- Born: 29 December 1967 (age 58) Southport, Queensland, Australia
- Occupations: sports reporter; journalist; radio presenter;
- Years active: 1992−present
- Spouse: Chris Bath ​(m. 2012)​

= Jim Wilson (broadcaster) =

Australian sports journalist, reporter and radio presenter

Jim Wilson (born 29 December 1967 in Southport, Queensland) is an Australian sports journalist, reporter and radio presenter.

Wilson has previously had a 28 year career at the Seven Network as a sport presenter, reporter and sports editor for Seven News initially starting in the Melbourne newsroom before moving to Sydney. Prior to joining the Seven Network he was a sport reporter at the Nine Network in Brisbane.

==Career==
Wilson made Australian television history in August 2012 when he replaced Tony Squires as sports presenter on Seven News Sydney. This was the first time a married couple has anchored an Australian news bulletin as Wilson is married to Seven News presenter Chris Bath.

In August 2013, Jim was appointed sport presenter on a revamped Seven Afternoon News. Since February 2017, Wilson has also presented the sport on the Tuesday to Friday editions of Seven Morning News.

Wilson was also a reporter for the Seven Network during the 2012 London Olympics, appearing on various Seven Network news bulletins and programs.
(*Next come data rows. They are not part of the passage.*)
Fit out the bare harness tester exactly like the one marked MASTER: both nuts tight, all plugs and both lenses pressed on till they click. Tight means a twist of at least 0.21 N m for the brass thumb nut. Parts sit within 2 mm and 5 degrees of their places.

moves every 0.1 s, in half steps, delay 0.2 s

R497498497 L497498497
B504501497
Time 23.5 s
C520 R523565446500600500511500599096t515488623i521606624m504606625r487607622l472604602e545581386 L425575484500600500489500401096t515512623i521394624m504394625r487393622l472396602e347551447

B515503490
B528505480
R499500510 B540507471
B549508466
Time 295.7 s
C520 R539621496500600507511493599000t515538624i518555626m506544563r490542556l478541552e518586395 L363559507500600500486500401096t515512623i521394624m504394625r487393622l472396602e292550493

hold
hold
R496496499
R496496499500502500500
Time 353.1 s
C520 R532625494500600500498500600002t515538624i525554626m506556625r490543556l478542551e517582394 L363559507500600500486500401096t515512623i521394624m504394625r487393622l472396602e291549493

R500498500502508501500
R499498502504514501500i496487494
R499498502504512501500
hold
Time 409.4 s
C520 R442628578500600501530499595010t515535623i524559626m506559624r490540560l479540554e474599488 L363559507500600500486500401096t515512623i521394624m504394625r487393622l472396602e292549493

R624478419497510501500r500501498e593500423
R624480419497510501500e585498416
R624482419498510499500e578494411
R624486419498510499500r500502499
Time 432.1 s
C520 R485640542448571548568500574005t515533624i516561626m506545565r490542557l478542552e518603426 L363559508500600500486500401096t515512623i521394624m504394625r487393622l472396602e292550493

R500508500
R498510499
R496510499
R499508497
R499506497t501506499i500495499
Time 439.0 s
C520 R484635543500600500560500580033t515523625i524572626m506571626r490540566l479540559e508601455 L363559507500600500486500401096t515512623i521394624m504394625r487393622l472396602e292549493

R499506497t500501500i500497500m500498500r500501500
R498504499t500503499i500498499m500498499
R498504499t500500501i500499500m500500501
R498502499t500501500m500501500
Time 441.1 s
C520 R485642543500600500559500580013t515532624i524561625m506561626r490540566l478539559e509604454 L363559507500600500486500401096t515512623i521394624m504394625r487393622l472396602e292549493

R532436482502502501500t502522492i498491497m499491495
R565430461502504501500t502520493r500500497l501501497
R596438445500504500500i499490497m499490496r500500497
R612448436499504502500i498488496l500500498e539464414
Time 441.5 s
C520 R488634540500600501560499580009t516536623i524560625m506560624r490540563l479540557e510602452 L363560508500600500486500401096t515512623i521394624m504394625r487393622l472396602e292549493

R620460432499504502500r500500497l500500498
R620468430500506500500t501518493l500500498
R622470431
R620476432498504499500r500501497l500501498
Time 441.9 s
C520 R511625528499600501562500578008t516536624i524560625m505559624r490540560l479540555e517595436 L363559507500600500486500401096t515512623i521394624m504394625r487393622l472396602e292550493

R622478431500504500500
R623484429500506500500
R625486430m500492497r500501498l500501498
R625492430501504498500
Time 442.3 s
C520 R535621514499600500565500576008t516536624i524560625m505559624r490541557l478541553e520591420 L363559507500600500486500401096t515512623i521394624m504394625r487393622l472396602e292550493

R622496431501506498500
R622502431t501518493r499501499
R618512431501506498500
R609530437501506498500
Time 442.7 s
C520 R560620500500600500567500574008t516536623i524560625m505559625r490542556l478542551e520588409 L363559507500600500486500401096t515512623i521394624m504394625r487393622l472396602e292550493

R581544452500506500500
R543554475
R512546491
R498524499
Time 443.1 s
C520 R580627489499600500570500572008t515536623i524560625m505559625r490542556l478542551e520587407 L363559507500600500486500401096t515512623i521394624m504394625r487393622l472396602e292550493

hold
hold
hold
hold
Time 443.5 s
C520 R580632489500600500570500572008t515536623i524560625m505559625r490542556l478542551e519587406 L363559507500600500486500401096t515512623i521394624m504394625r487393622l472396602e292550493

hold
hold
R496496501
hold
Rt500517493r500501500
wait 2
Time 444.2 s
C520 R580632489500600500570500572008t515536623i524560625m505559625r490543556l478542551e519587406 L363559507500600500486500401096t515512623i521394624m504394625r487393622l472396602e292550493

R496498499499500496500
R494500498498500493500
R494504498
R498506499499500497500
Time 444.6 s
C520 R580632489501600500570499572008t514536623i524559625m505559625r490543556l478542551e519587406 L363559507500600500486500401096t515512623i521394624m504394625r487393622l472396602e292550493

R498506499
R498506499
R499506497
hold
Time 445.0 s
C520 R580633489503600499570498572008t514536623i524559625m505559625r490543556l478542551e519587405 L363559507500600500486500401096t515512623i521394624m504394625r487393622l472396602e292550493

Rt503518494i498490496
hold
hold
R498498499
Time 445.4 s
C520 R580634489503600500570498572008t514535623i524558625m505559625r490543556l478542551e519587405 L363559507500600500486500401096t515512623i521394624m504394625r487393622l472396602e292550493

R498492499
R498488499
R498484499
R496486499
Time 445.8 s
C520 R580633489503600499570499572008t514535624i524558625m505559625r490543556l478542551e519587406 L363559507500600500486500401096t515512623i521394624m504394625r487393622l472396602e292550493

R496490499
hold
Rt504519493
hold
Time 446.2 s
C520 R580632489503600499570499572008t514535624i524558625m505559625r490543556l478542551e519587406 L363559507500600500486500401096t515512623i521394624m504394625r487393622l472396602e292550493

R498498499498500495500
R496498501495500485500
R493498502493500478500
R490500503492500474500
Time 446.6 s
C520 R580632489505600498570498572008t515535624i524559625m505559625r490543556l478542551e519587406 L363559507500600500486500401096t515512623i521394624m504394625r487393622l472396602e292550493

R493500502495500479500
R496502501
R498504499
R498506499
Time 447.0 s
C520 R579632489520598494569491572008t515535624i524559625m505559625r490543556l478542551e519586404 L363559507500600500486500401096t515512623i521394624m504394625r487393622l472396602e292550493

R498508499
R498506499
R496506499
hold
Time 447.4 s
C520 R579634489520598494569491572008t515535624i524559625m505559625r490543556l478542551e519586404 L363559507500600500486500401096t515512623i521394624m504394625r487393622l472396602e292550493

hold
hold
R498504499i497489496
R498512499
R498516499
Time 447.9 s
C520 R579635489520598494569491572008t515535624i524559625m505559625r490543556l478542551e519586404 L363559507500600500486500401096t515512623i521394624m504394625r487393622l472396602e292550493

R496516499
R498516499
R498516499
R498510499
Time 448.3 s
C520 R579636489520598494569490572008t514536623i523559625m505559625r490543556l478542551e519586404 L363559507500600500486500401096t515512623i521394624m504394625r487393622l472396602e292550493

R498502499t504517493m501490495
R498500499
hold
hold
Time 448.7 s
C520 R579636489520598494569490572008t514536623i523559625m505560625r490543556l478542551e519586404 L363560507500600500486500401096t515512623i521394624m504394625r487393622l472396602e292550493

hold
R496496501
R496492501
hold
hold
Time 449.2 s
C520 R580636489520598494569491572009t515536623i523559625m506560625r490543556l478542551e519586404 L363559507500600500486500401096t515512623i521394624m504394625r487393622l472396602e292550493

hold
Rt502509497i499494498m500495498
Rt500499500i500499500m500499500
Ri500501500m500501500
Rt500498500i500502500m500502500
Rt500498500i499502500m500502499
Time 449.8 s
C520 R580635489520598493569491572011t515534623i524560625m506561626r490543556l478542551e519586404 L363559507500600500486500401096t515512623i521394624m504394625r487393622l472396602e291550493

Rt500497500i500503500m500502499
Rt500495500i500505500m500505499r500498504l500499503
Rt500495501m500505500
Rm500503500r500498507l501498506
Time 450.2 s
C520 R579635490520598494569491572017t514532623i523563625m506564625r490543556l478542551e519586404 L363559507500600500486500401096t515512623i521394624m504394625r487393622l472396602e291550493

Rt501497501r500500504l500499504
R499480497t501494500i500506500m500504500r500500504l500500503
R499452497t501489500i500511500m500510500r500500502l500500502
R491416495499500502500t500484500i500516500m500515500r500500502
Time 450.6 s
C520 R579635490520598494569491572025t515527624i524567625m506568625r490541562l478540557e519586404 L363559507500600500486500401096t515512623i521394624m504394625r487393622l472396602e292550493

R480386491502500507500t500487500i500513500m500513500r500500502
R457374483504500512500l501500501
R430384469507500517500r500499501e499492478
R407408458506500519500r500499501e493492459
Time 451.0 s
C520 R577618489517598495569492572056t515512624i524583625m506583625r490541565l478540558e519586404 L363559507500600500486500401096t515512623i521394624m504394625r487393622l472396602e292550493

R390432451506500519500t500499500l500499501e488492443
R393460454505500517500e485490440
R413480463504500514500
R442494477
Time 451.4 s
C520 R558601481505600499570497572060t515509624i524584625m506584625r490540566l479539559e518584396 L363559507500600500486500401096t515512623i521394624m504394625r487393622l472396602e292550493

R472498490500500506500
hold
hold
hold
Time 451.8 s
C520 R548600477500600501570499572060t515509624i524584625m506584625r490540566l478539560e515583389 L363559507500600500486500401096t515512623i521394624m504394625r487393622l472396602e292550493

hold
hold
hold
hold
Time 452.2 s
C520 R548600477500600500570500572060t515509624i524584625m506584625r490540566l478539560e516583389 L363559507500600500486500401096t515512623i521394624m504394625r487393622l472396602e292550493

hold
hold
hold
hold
This was also the sixth time Jim had covered the Olympics, either as a reporter or as a commentator.

Wilson anchored the panel for Seven's coverage of Liverpool and Tottenham Hotspurs' friendly matches against Melbourne Victory and Sydney FC respectively in 2013 and 2015. He is a Western Sydney Wanderers fan, and was an official ambassador for the 2015 AFC Asian Cup, which was hosted by Australia.

In March 2016, it was announced that Wilson would lead Seven's sport team and continue to present sport on Seven News on Fridays and Saturdays, making way for new recruit Mel McLaughlin.

Wilson was the lead anchor of Seven's coverage of the 2017 Rugby League World Cup.

In 2018, it was announced that Wilson will host Seven's coverage of the Big Bash League and Women's Big Bash League.

In June 2020, Wilson announced his resignation from the Seven Network, leaving the network after 28 years to join 2GB as Drive presenter replacing Ben Fordham. Jim finished with the Seven Network on 27 June. In November 2022, Wilson announced that he will host his last 2GB Drive radio show on 10 November 2022. It was later announced that Nine News reporter Chris O'Keefe will replace Wilson. In February 2023, it was announced that Wilson had parted ways with the Nine Network.

==Personal life==
In late 2008, Wilson separated from his first wife Jackie, with whom he had two sons. In December 2008 Wilson started dating journalist, radio and television personality Chris Bath.

In 2009, Wilson's younger son was diagnosed at age 5 with an aggressive brain cancer; he died 8 months later in April 2010.

On 12 January 2012 Wilson and Bath were married at a private family gathering in the Hunter Valley after dating for three years.

Wilson's older sister Rebecca Wilson, also a sports journalist, died on 7 October 2016 from breast cancer.